Along County Road 27, several small parking areas provide great views towards the mountains of Rondane. When planning a new public artwork along this road, it was crucial for Norwegian artist
and writer Matias Faldbakken to use an existing space to avoid new encroachments on nature.
"I suggested to make a mosaic at Kjøllen, and in this way turn the rather inconspicuous parking area into an attraction in itself," says Faldbakken. “I wanted to create a large, horizontal picture that you
can stand on while taking in the view. More like a piece of road surface you drive on, than a work to be watched from a distance.”
Made of pale and dark granite and composed of 26,000 pieces of stone, each measuring 10x10 cm, the work is a monumental cobblestone drawing, assembled by professional stonemasons, and
covering an area of 20x13 metres.
“By installing a mosaic in Rondane, we have created an image made in stone; stone returned to the mountain, so to speak. It will be a material image that can withstand nature, and that nature can withstand," the artist explains.
Mosaic as a medium of art goes back thousands of years and is considered one of the oldest art forms in the world. Famous mosaics from Mesopotamia, Greece, Pompeii and Herculaneum, for example, were often floor based works, or pictures meant to be walked on.
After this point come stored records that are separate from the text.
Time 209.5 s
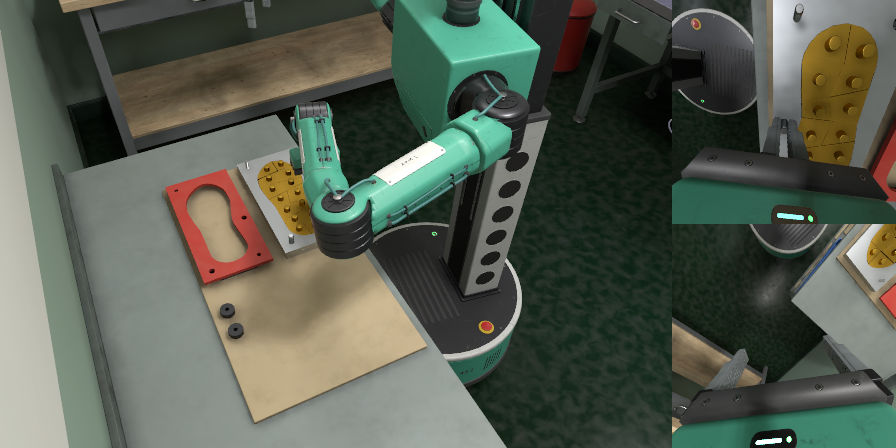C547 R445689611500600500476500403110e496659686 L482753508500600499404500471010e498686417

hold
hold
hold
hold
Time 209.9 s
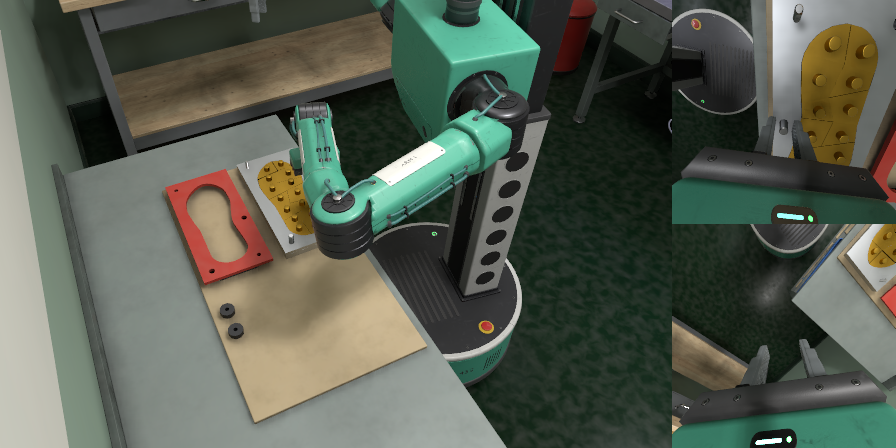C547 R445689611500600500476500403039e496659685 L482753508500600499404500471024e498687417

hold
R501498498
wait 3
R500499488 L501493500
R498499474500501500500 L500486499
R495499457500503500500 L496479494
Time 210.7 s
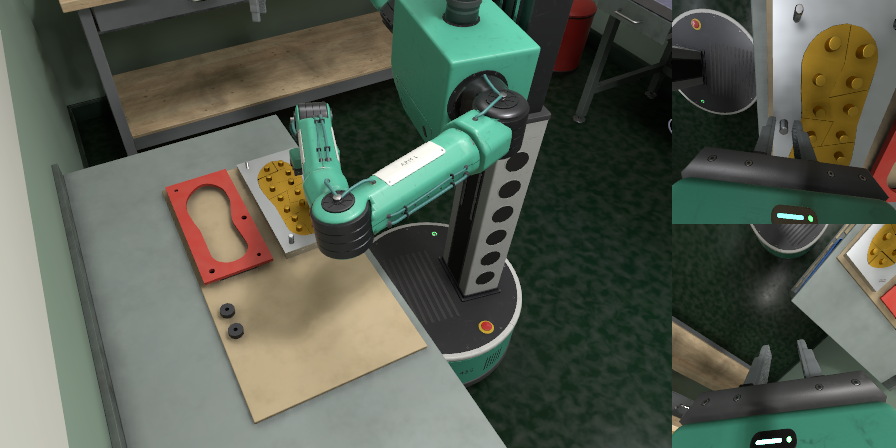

"Debtor" is Faldbakken’s drawing of a small wooden bust housed within the collection of the National Museum in Oslo. The bust, which is believed to be a “Head of Christ” from the 12th century, is a motif that Faldbakken has returned to repeatedly in his work.
The title "Debtor" is based on a notion of debt: an assumption that what keeps people in place in a global economic cooperation, may be the notion of — and the feeling of — debt.
"A debtor is someone who owes an obligation; a person with an unsettled debt. The various drawings I have made of the head (of Christ) have been my attempt to create a 'portrait of debt,'" says Matias Faldbakken.